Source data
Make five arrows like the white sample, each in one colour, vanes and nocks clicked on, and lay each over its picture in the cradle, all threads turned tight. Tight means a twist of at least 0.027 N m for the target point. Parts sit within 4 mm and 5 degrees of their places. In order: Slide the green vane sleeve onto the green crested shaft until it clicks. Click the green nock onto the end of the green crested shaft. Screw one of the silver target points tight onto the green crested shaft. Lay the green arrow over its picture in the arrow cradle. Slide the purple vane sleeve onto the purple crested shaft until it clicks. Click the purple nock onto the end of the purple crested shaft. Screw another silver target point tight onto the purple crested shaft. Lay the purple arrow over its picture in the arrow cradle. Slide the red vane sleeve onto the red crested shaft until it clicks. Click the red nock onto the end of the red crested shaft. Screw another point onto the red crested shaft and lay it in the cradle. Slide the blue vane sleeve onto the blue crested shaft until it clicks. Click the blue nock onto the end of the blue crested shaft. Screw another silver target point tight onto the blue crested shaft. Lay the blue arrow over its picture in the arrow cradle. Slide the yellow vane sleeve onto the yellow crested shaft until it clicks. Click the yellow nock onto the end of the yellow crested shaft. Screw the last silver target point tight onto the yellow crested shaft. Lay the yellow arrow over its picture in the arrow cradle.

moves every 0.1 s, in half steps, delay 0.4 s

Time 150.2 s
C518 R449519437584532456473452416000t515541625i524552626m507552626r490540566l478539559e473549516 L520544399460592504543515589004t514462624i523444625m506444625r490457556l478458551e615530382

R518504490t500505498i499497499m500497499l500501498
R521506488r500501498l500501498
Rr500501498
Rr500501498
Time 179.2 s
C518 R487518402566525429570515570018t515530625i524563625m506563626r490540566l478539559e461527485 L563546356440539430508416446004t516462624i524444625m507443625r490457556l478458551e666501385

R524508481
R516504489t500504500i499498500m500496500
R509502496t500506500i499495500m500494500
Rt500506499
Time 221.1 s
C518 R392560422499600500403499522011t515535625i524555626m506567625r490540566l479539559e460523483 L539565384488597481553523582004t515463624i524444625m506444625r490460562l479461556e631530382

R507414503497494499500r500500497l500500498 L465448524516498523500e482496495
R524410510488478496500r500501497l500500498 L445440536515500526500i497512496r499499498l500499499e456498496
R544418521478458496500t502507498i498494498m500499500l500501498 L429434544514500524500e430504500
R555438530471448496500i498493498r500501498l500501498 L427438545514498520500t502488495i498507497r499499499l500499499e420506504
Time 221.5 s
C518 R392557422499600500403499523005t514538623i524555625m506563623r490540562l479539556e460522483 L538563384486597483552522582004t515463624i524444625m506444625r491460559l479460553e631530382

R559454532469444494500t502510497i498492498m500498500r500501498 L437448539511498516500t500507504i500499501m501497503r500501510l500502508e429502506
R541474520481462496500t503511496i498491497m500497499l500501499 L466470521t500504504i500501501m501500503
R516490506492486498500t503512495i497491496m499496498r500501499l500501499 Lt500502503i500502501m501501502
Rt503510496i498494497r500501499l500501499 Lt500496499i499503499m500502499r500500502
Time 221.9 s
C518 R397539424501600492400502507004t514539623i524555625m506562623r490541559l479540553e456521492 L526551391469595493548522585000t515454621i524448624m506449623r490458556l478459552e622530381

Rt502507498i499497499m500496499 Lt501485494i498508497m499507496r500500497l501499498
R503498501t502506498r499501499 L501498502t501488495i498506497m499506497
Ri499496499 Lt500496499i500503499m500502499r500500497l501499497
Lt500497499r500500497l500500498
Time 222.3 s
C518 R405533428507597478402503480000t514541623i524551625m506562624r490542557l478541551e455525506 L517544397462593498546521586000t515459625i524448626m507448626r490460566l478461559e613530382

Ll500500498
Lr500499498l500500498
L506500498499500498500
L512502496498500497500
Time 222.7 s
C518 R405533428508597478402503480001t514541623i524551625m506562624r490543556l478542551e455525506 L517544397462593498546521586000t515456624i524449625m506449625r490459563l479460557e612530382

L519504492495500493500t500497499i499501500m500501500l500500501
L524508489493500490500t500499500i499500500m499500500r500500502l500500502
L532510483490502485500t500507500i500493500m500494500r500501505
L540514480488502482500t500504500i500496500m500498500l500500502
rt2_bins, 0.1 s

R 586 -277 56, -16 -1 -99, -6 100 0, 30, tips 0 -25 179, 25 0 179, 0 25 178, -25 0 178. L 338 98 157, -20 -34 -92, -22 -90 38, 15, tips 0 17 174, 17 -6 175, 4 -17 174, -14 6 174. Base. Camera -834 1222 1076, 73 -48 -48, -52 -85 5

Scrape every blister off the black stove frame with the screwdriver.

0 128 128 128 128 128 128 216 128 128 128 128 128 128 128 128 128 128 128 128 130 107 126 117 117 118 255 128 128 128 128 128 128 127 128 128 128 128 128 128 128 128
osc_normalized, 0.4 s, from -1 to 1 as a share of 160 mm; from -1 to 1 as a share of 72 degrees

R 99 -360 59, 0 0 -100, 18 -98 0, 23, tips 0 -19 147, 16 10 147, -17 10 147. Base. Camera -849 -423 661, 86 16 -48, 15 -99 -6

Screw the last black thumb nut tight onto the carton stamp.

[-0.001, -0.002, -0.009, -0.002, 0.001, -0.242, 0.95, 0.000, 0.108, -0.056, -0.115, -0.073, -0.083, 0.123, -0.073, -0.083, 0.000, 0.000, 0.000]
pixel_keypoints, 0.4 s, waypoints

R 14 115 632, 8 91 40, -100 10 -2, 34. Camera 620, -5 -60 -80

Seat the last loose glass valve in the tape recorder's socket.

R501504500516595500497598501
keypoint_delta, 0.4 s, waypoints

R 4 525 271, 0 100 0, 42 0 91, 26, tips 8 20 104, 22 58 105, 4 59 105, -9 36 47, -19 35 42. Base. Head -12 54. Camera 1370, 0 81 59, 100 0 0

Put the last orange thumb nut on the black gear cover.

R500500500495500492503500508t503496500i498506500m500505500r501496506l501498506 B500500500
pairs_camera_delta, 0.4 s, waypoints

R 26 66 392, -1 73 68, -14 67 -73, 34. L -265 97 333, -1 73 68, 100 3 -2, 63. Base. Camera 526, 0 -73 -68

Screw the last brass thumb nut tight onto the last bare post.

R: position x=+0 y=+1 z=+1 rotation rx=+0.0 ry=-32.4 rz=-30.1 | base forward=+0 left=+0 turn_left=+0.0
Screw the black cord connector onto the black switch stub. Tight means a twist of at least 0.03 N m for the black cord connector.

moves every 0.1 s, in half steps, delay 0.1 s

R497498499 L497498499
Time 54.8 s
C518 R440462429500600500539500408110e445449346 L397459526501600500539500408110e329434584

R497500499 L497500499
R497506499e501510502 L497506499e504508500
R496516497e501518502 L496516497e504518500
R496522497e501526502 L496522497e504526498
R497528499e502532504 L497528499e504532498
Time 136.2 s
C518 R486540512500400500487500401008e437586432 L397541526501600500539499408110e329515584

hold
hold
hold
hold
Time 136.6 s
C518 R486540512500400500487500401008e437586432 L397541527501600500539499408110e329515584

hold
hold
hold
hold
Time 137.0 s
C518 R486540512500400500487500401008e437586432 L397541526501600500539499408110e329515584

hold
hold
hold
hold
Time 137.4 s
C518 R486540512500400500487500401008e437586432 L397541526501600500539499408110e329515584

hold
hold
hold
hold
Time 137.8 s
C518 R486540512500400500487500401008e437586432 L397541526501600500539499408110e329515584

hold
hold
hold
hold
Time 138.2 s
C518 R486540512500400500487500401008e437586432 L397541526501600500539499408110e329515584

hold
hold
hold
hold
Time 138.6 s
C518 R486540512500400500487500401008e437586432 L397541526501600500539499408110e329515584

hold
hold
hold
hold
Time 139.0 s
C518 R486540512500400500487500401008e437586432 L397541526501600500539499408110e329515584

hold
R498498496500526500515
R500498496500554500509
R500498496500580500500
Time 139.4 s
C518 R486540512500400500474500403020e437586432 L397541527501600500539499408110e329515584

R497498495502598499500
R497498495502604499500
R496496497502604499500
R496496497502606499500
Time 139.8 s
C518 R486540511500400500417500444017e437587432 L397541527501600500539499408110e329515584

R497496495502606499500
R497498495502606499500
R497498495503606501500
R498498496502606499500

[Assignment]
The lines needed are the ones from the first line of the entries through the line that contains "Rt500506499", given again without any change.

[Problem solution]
Make five arrows like the white sample, each in one colour, vanes and nocks clicked on, and lay each over its picture in the cradle, all threads turned tight. Tight means a twist of at least 0.027 N m for the target point. Parts sit within 4 mm and 5 degrees of their places. In order: Slide the green vane sleeve onto the green crested shaft until it clicks. Click the green nock onto the end of the green crested shaft. Screw one of the silver target points tight onto the green crested shaft. Lay the green arrow over its picture in the arrow cradle. Slide the purple vane sleeve onto the purple crested shaft until it clicks. Click the purple nock onto the end of the purple crested shaft. Screw another silver target point tight onto the purple crested shaft. Lay the purple arrow over its picture in the arrow cradle. Slide the red vane sleeve onto the red crested shaft until it clicks. Click the red nock onto the end of the red crested shaft. Screw another point onto the red crested shaft and lay it in the cradle. Slide the blue vane sleeve onto the blue crested shaft until it clicks. Click the blue nock onto the end of the blue crested shaft. Screw another silver target point tight onto the blue crested shaft. Lay the blue arrow over its picture in the arrow cradle. Slide the yellow vane sleeve onto the yellow crested shaft until it clicks. Click the yellow nock onto the end of the yellow crested shaft. Screw the last silver target point tight onto the yellow crested shaft. Lay the yellow arrow over its picture in the arrow cradle.

moves every 0.1 s, in half steps, delay 0.4 s

Time 150.2 s
C518 R449519437584532456473452416000t515541625i524552626m507552626r490540566l478539559e473549516 L520544399460592504543515589004t514462624i523444625m506444625r490457556l478458551e615530382

R518504490t500505498i499497499m500497499l500501498
R521506488r500501498l500501498
Rr500501498
Rr500501498
Time 179.2 s
C518 R487518402566525429570515570018t515530625i524563625m506563626r490540566l478539559e461527485 L563546356440539430508416446004t516462624i524444625m507443625r490457556l478458551e666501385

R524508481
R516504489t500504500i499498500m500496500
R509502496t500506500i499495500m500494500
Rt500506499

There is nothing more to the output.